The textile artist is a member of Citizens of Craft, and Craft Council of Newfoundland and Labrador. Her work was recently featured at The Craft Council Gallery in St. John’s.

“My designs are simple and reflective on the natural world,” Megan explains. “When you look at patterning in the natural world, sometimes it is very intense and dynamic, but usually it is simple, repetitive patterns. It is pleasing because of that.”

Leftover cloth is used to make pin cushions, eye pillows, small bags, pillow shams and home goods. Thrums, short lengths of waste yarn leftover after woven cloth is cut off the loom, are repurposed as pillow stuffing, or in embroidery, mending and sample weaving. Megan also donates them to embroidery artists or people who sew by hand.

“Having a low environmental footprint is important to my work,” she says. “If you are making anything, you are contributing somehow to extracting a resource. I reframe it as contributing back and making something with its own life.

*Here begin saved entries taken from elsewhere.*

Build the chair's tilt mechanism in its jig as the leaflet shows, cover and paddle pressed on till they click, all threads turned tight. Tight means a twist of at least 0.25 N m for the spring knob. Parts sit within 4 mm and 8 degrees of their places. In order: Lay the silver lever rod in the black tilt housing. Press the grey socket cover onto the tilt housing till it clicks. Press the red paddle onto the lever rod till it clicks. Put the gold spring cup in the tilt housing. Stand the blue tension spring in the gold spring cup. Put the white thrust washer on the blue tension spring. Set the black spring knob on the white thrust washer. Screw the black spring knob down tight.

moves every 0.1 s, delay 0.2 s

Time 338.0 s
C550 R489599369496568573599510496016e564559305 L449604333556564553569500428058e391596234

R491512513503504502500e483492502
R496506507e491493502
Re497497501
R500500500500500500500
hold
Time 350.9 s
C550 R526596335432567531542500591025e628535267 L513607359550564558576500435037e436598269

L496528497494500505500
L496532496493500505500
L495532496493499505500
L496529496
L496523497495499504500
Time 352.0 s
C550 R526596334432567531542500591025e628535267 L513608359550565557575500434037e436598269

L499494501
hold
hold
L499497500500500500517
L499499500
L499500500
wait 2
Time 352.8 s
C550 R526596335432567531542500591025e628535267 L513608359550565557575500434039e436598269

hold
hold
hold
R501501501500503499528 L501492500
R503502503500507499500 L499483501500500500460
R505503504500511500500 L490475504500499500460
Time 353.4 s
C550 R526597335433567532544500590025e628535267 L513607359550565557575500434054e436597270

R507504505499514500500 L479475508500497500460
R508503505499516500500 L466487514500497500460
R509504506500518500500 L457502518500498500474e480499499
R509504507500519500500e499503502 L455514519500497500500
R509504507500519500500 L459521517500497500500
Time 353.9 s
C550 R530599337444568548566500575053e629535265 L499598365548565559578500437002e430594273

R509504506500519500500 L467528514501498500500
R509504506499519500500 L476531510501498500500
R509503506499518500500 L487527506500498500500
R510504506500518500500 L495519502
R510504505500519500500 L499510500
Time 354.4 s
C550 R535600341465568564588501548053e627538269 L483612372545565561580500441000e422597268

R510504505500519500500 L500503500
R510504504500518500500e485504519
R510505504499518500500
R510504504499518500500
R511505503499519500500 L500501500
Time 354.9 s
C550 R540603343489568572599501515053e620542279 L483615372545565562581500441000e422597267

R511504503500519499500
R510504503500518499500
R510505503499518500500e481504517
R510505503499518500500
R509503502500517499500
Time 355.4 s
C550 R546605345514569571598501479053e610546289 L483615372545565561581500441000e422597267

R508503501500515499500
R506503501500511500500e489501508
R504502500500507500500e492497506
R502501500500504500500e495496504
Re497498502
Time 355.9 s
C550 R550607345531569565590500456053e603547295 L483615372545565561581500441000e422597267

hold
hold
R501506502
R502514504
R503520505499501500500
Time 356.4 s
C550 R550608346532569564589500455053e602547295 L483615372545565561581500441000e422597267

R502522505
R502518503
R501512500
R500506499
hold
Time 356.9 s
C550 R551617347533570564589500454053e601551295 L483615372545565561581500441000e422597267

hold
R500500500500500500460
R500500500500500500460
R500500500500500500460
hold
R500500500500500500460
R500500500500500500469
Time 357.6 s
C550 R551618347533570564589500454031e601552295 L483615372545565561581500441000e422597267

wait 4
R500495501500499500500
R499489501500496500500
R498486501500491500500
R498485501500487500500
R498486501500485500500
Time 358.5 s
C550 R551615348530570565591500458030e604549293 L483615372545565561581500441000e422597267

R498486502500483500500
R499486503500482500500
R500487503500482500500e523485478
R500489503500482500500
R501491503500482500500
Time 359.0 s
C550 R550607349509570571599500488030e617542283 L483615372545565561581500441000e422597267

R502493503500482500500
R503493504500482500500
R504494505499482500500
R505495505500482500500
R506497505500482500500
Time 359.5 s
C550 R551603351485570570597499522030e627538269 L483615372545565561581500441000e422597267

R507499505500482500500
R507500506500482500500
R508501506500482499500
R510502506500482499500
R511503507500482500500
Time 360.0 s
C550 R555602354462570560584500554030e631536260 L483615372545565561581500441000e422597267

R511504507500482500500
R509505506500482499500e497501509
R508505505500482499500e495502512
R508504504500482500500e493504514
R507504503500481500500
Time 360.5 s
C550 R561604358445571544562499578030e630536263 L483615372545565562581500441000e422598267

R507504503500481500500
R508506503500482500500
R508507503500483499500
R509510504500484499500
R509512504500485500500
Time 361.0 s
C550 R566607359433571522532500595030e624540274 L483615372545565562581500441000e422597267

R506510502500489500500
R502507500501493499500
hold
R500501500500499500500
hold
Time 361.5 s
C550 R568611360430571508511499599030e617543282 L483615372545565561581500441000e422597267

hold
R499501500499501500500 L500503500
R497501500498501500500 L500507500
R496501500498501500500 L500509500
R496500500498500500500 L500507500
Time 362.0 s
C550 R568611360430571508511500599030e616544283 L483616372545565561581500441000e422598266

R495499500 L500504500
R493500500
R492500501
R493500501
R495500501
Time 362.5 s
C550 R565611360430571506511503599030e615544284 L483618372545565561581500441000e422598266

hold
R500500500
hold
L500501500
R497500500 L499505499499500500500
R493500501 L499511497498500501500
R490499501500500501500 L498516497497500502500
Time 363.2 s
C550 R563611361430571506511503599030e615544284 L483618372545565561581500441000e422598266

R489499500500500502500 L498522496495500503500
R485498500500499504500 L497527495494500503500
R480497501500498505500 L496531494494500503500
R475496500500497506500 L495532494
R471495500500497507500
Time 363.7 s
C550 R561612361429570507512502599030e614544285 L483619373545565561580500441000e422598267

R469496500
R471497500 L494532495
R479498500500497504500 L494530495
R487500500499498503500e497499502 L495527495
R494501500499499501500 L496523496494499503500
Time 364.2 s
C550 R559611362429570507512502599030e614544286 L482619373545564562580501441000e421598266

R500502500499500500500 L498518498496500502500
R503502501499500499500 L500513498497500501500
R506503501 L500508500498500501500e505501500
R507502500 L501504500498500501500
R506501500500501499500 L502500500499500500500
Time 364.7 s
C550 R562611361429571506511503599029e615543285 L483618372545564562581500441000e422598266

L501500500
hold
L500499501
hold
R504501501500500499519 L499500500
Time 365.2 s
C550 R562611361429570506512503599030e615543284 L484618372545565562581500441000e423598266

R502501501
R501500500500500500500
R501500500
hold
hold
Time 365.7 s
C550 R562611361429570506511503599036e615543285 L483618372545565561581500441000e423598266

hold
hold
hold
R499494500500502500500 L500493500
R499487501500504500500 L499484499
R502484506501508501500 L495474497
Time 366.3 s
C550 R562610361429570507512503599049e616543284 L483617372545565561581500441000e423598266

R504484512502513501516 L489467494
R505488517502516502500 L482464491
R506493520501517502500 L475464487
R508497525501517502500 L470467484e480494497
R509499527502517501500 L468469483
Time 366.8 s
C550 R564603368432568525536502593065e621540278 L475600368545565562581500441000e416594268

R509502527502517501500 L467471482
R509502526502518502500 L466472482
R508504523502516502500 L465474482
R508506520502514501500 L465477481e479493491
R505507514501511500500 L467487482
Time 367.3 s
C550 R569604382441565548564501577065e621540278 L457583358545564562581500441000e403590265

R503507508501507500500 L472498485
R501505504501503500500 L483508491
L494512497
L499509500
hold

“My intent is to integrate usefulness, beauty, tradition and a sense of shelter in a living cloth; craft that is meant to bring comfort and joy through the generations of families they belong to, changing along the way, maturing and developing a life of their own. Live textiles.”

Megan and partner, Ash Hall, operate Katalisk (gah-dal-lisg) Sipu (seebu) Gardens, a mixed mini farm and wildcrafted apothecary focused on self-care goods, soaps, herbs, tinctures and other wildcrafted herbal remedies, produce, cut flowers, honey and beeswax items. Katalisk Sipu is the Mi’kmaq name for the Grand Codroy River, translating loosely to Unbraiding River. In Alberta, Megan worked with a beekeeping mentor and developed organic gardens.

Since moving to Codroy Valley, the couple has organized Makers and Gardeners Markets, as well as bulk organic food purchasing through Speerville Flour Mill. Plans for 2021 include building a new studio and greenhouse. Megan envisions hosting an artist-inresidence. “We will sponsor the artist with food, studio tools, space and lodging, whether they are developing a body of work, learning to weave, exploring a technique or aesthetic,” she says.

The artist will be responsible for their own material but have access to looms, sewing machines, spinning wheels, knitting tools, dye garden and other necessities. Ideally, Megan would like to accept an artist from Newfoundland and Labrador, but will look outside the province if no one comes forward.

The artist will have the opportunity to show their work, give an artist talk or offer a workshop in Codroy Valley. “If they are interested, they can also work with our bees or in the gardens,” Megan says.